When I consider what appears to be fast tracking of the bylaw (section A), the seeming disregard of pertinent City Bylaws (A&B above) and the unethical forwarding of my email to the applicant and the applicant’s comment “it’s a done deal” it causes me to question what processes are used and how decisions are made by the current mayor, staff and city council and what kind of “back room” deals may be involved.

Resident

Members of council have a duty to protect individuals’ personal information

There are strict boundaries regarding how private communications with the City must be handled as laid out in the:

  • Code of Conduct for Members of Council
  • Municipal Freedom of Information and Protection of Privacy Act (MFIPPA)

Sharing private communications without the author’s permission would be a violation of privacy laws.

Private information must remain confidential

Belleville’s Code of Conduct prohibits member of council from disclosing any information that is not yet public that was obtained by virtue of their position in Section 4.0 d).

Municipalities and members of council are prohibited from disclosing any personal information in its custody or under its control unless a specific statutory exception applies, for the purpose for which it was obtained or with the individual’s consent under MFIPPA.

Use of personal information

An institution shall not use personal information in its custody or under its control except,

(a) if the person to whom the information relates has identified that information in particular and consented to its use;

(b) for the purpose for which it was obtained or compiled or for a consistent purpose; or

(c) for a purpose for which the information may be disclosed to the institution under section 32 or under section 42 of the Freedom of Information and Protection of Privacy Act

Section 31 of MFIPPA

Personal information is recorded information about an identifiable individual and explicitly includes an individual’s email address, telephone number, personal opinions, and correspondence sent to an institution that is implicitly or explicitly of a private or confidential nature under Section 2 (1) of MFIPPA.

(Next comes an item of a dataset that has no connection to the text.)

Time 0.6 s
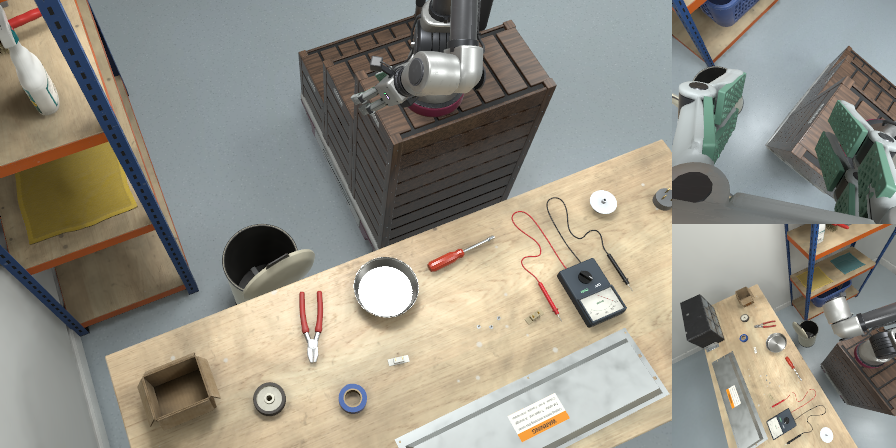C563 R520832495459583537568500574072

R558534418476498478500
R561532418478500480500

An email sent to Council opposing a development that contains the resident’s personal views, name, and private contact details would make the record protected personal information under the legislation.

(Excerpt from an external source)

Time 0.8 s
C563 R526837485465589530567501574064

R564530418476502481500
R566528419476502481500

Council members must not extend preferential treatment to any individual or organization

The Code of Conduct also says that:

Members shall not extend preferential treatment to any individual or organization.

Section 6.0 f)

Sharing a private objection with a developer before it becomes public record would likely be viewed as “preferential treatment” for that developer.

Open Council analysis

  • Is a private citizen allowed to drill bore holes on city property without the city’s knowledge and permission?
  • Is the City aware of the results of the testing?
  • Did private negotiations take place? Municipalities are required to dispose of land in a transparent manner. If negotiations occurred before the land was legally declared surplus, it may violate open meeting requirements of the Municipal Act.
  • How did the developer allegedly learn of the resident’s opposition to the land transfer?